画像 コードファースト vs. APIファースト(提供:Kong)

 従来のアプリケーション開発では、ユーザーインタフェースやビジネスロジックが先行して設計され、APIは後付けで作成されることが一般的でした。しかし、APIを先に設計することで、以下のようなメリットが生まれます。

  • 抽象化と依存関係の削減
    • APIは、提供する機能と内部実装を切り離す抽象化レイヤーとして機能します。これにより、開発チームはそれぞれのコンポーネントを独立して開発・テストでき、チーム間の依存関係が大きく緩和します。この依存関係の緩和は、複数の開発チームが並行して作業を進められることを意味し、結果として開発サイクル全体の速度が向上します。投資銀行であるGoldman Sachs(ゴールドマン・サックス)も、APIファーストへの移行を通じて開発効率を向上させました。
  • API as a Productの考え方
    • APIを単なる技術要素ではなく、顧客に価値を提供する「製品」と見なす考え方です。
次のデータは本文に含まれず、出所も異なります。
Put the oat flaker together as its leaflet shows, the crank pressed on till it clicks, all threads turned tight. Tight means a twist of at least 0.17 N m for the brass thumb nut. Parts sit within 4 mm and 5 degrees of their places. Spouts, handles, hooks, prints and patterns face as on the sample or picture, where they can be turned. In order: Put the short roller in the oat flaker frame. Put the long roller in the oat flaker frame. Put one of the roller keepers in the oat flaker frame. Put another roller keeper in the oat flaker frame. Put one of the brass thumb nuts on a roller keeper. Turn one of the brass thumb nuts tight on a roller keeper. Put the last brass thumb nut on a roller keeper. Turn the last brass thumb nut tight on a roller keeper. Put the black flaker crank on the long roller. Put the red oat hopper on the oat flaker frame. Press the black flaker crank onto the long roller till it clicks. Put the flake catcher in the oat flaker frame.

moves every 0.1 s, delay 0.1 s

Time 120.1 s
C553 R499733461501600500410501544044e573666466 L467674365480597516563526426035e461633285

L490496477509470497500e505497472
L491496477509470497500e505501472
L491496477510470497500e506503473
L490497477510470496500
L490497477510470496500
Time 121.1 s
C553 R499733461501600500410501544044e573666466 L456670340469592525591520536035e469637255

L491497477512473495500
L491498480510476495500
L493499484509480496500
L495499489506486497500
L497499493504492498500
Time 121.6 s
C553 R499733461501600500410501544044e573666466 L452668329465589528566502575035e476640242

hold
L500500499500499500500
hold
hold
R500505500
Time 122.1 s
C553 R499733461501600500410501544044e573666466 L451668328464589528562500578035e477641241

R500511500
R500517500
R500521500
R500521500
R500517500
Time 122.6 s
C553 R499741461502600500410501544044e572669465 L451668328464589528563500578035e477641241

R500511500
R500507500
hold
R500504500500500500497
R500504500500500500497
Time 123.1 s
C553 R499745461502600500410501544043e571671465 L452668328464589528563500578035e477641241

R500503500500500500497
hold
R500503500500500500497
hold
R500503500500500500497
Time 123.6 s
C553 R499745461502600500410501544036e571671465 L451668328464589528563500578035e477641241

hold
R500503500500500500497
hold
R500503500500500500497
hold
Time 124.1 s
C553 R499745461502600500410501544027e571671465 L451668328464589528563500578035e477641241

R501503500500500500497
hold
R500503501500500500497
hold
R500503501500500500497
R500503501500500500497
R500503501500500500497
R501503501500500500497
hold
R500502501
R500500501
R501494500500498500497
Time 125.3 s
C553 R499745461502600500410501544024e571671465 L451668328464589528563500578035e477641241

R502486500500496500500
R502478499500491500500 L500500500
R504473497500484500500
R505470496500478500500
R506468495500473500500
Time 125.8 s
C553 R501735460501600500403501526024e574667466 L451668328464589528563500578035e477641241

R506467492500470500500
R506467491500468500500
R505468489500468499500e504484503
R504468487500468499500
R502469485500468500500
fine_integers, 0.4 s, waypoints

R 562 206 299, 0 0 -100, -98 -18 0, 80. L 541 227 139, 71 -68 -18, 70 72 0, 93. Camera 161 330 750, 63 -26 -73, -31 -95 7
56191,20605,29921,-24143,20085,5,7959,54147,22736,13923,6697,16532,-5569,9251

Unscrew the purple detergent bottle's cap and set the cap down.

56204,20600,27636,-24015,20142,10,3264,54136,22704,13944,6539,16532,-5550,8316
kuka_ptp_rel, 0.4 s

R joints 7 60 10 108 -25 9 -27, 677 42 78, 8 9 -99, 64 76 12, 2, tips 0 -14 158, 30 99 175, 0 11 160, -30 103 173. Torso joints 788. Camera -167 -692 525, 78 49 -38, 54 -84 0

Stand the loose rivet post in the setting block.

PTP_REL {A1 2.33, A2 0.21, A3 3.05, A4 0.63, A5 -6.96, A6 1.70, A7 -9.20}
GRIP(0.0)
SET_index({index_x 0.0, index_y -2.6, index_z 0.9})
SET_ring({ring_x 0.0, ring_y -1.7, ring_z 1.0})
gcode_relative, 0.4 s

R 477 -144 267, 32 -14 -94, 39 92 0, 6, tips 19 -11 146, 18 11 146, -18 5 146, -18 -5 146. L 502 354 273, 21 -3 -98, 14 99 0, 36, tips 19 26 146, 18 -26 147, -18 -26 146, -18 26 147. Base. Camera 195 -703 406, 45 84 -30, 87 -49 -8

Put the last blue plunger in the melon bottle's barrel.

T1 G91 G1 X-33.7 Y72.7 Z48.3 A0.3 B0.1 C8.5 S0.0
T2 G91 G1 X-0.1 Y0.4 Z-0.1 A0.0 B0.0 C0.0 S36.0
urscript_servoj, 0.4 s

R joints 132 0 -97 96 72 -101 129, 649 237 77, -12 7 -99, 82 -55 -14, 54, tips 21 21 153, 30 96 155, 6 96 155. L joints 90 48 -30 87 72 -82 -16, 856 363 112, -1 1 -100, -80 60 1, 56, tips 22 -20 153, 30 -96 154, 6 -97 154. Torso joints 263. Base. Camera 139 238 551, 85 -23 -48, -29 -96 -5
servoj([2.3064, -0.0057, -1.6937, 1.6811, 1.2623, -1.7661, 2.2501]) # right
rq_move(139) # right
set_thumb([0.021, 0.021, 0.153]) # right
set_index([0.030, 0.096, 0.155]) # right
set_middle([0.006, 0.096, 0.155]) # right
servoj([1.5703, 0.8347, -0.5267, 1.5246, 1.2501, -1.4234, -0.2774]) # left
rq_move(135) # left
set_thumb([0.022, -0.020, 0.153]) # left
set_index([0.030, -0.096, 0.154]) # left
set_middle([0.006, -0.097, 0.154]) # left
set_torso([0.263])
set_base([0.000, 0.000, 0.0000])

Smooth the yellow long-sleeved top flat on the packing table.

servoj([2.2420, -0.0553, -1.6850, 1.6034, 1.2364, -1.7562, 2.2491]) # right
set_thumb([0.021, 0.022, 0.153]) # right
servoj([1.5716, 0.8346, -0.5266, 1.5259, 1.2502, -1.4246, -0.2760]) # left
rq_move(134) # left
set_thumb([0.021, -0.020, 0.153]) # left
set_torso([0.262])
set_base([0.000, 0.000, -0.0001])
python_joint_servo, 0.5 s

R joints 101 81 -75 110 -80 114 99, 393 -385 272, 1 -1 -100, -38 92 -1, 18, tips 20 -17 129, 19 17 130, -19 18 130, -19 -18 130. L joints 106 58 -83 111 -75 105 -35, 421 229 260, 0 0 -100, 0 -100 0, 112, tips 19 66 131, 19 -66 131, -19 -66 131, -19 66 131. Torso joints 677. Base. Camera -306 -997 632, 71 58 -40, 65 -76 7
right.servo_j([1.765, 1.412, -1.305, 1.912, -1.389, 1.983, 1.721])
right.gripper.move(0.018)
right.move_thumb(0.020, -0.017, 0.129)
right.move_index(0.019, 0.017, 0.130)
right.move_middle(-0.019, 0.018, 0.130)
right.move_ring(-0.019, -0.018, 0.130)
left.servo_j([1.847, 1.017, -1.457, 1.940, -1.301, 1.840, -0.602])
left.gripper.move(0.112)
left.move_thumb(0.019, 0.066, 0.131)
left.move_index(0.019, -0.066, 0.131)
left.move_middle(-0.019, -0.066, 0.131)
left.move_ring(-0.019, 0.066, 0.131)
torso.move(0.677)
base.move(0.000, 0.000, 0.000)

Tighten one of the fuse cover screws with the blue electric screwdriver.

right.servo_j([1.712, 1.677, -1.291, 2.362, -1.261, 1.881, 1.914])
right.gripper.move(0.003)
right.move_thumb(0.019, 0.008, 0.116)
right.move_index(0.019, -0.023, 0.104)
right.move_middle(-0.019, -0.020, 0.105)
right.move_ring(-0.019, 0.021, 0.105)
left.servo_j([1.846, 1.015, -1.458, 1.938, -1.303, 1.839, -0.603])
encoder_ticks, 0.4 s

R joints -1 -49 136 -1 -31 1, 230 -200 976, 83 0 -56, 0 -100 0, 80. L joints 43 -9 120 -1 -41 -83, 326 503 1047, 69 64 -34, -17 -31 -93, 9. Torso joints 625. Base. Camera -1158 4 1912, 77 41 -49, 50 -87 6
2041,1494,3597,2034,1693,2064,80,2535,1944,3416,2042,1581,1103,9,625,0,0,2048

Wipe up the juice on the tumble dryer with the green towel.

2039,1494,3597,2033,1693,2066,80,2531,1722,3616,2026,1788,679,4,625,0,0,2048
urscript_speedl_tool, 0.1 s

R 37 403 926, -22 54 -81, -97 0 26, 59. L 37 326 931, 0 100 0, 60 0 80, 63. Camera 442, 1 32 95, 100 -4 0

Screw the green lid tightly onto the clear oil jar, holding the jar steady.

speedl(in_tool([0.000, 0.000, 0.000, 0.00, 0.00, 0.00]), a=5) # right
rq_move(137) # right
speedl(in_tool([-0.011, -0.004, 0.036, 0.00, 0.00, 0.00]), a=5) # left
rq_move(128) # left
APIのライフサイクルを管理し、ユーザーのニーズを捉えながら機能拡張や改善をすることで、APIそのものが新たな収益源やビジネス価値を生み出す源泉となります。
画像 コードファーストとAPIファーストの違い(提供:Kong)

2.技術トレンドとの関係

 APIファーストのアプローチは、近年の主要な技術トレンドと密接に結び付いています。

クラウドネイティブ、マイクロサービス、コンテナ化との親和性

 レガシーなモノリスアプリケーションは、複雑さ、変更の難しさ、拡張性の限界といった課題を抱えていました。遅い、重い、障害影響範囲が広い、開発スピードが上がらないといった課題は、マーケットのニーズを満たせず、競合に後れを取る原因となります。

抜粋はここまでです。